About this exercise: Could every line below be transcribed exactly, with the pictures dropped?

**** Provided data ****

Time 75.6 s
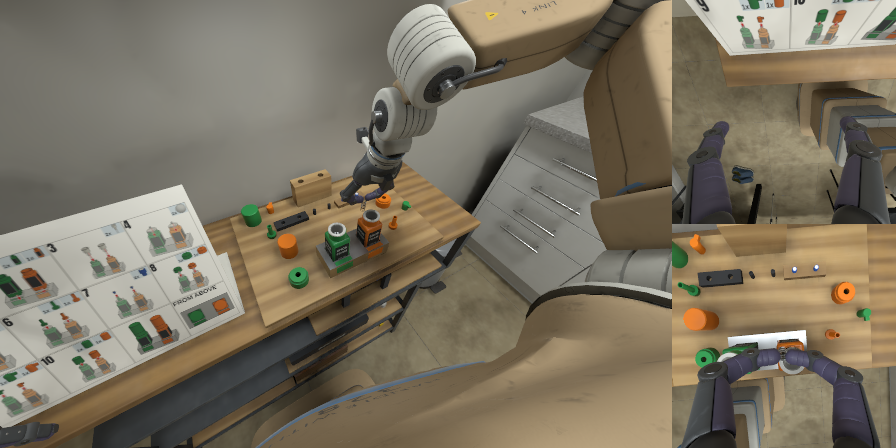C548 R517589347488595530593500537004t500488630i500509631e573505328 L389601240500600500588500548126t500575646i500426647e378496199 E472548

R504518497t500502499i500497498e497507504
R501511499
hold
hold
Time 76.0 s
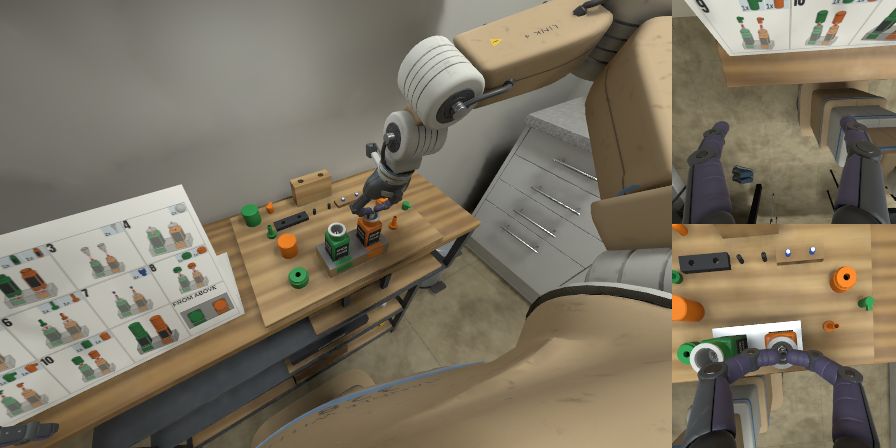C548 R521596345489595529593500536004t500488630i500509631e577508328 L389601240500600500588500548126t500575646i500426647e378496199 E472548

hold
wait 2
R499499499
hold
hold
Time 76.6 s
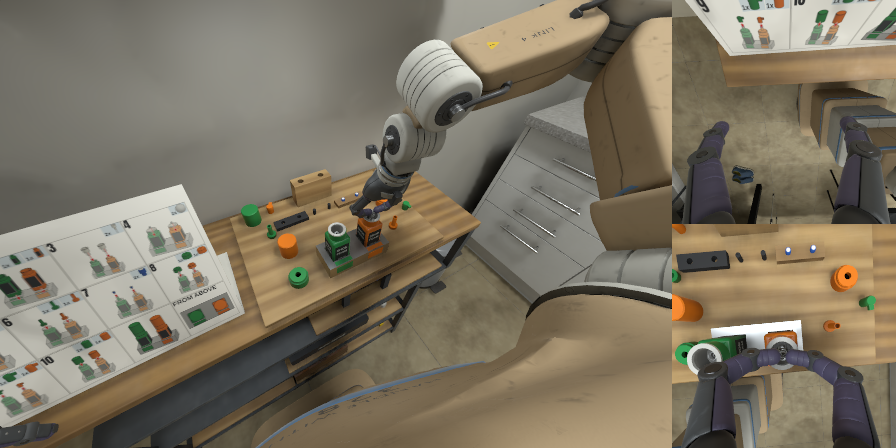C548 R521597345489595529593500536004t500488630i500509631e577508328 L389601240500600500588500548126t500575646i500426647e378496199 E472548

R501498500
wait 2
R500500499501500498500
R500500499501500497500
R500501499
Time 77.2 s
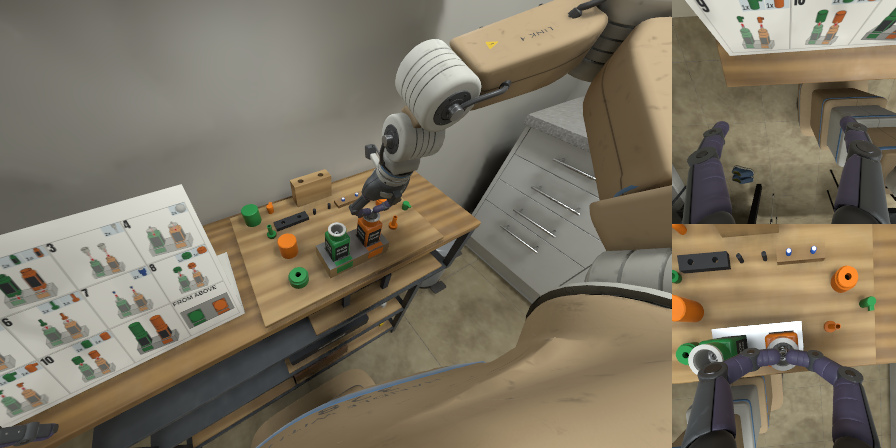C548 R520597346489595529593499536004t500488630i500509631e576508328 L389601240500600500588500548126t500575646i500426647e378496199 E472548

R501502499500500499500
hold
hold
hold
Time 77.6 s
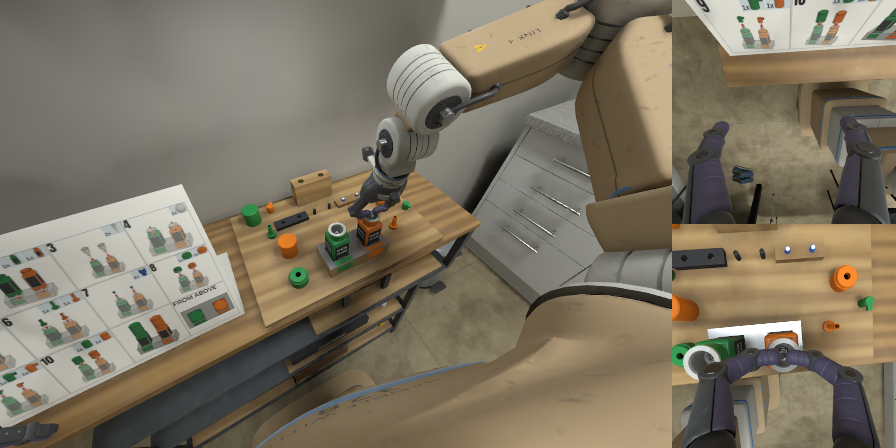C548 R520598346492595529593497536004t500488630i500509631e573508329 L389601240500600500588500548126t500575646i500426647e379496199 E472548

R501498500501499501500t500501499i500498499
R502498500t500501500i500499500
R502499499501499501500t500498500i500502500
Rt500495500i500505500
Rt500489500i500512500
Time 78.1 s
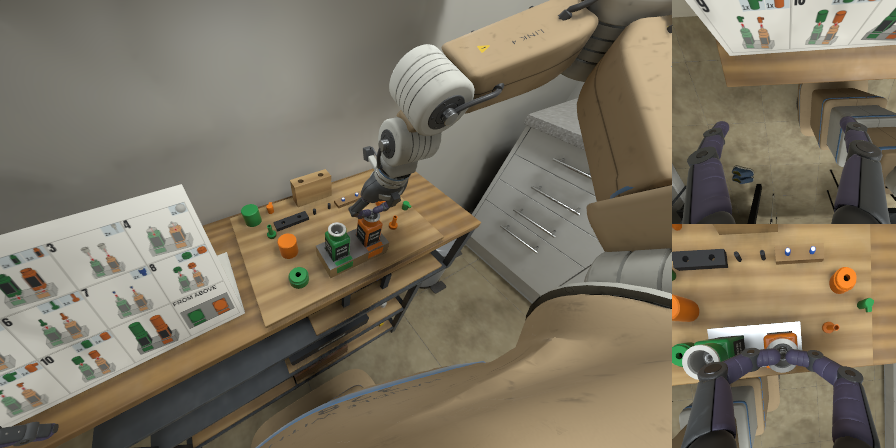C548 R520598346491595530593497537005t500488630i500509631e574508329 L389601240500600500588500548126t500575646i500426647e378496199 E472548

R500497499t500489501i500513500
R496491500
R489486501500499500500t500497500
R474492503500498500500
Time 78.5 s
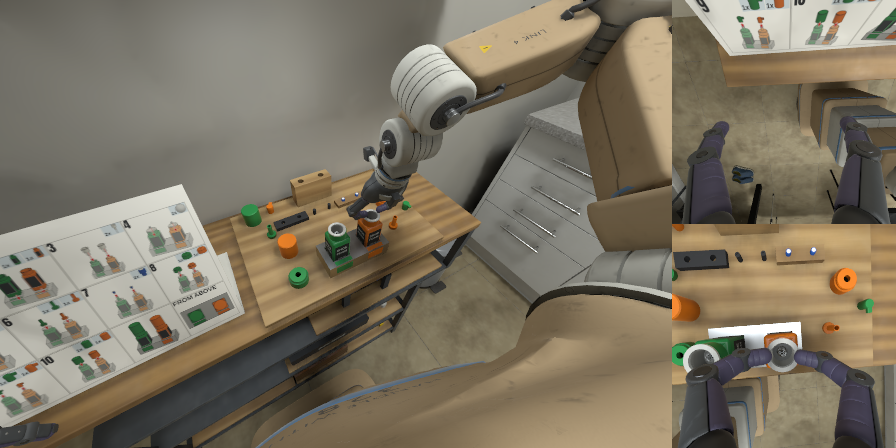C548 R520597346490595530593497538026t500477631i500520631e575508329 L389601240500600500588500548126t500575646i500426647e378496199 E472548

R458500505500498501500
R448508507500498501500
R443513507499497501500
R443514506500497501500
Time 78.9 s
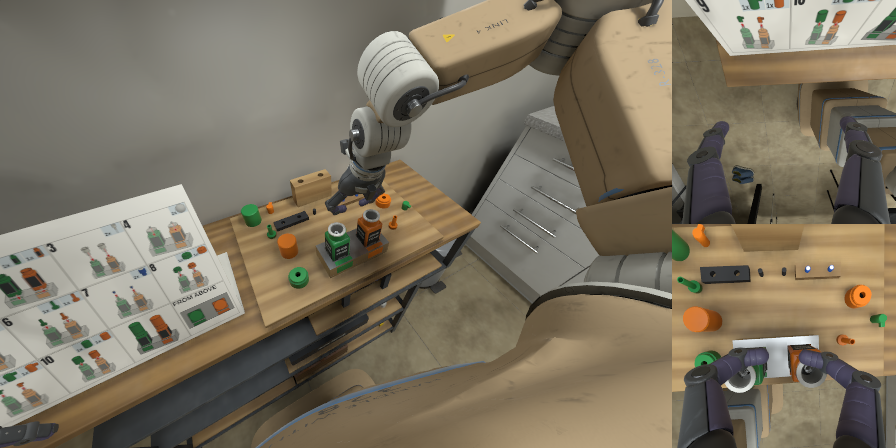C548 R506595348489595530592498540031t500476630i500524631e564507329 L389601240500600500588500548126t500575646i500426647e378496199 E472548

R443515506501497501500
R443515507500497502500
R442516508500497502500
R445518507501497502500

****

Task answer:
Time 75.6 s
C548 R517589347488595530593500537004t500488630i500509631e573505328 L389601240500600500588500548126t500575646i500426647e378496199 E472548

R504518497t500502499i500497498e497507504
R501511499
hold
hold
Time 76.0 s
C548 R521596345489595529593500536004t500488630i500509631e577508328 L389601240500600500588500548126t500575646i500426647e378496199 E472548

hold
wait 2
R499499499
hold
hold
Time 76.6 s
C548 R521597345489595529593500536004t500488630i500509631e577508328 L389601240500600500588500548126t500575646i500426647e378496199 E472548

R501498500
wait 2
R500500499501500498500
R500500499501500497500
R500501499
Time 77.2 s
C548 R520597346489595529593499536004t500488630i500509631e576508328 L389601240500600500588500548126t500575646i500426647e378496199 E472548

R501502499500500499500
hold
hold
hold
Time 77.6 s
C548 R520598346492595529593497536004t500488630i500509631e573508329 L389601240500600500588500548126t500575646i500426647e379496199 E472548

R501498500501499501500t500501499i500498499
R502498500t500501500i500499500
R502499499501499501500t500498500i500502500
Rt500495500i500505500
Rt500489500i500512500
Time 78.1 s
C548 R520598346491595530593497537005t500488630i500509631e574508329 L389601240500600500588500548126t500575646i500426647e378496199 E472548

R500497499t500489501i500513500
R496491500
R489486501500499500500t500497500
R474492503500498500500
Time 78.5 s
C548 R520597346490595530593497538026t500477631i500520631e575508329 L389601240500600500588500548126t500575646i500426647e378496199 E472548

R458500505500498501500
R448508507500498501500
R443513507499497501500
R443514506500497501500
Time 78.9 s
C548 R506595348489595530592498540031t500476630i500524631e564507329 L389601240500600500588500548126t500575646i500426647e378496199 E472548

R443515506501497501500
R443515507500497502500
R442516508500497502500
R445518507501497502500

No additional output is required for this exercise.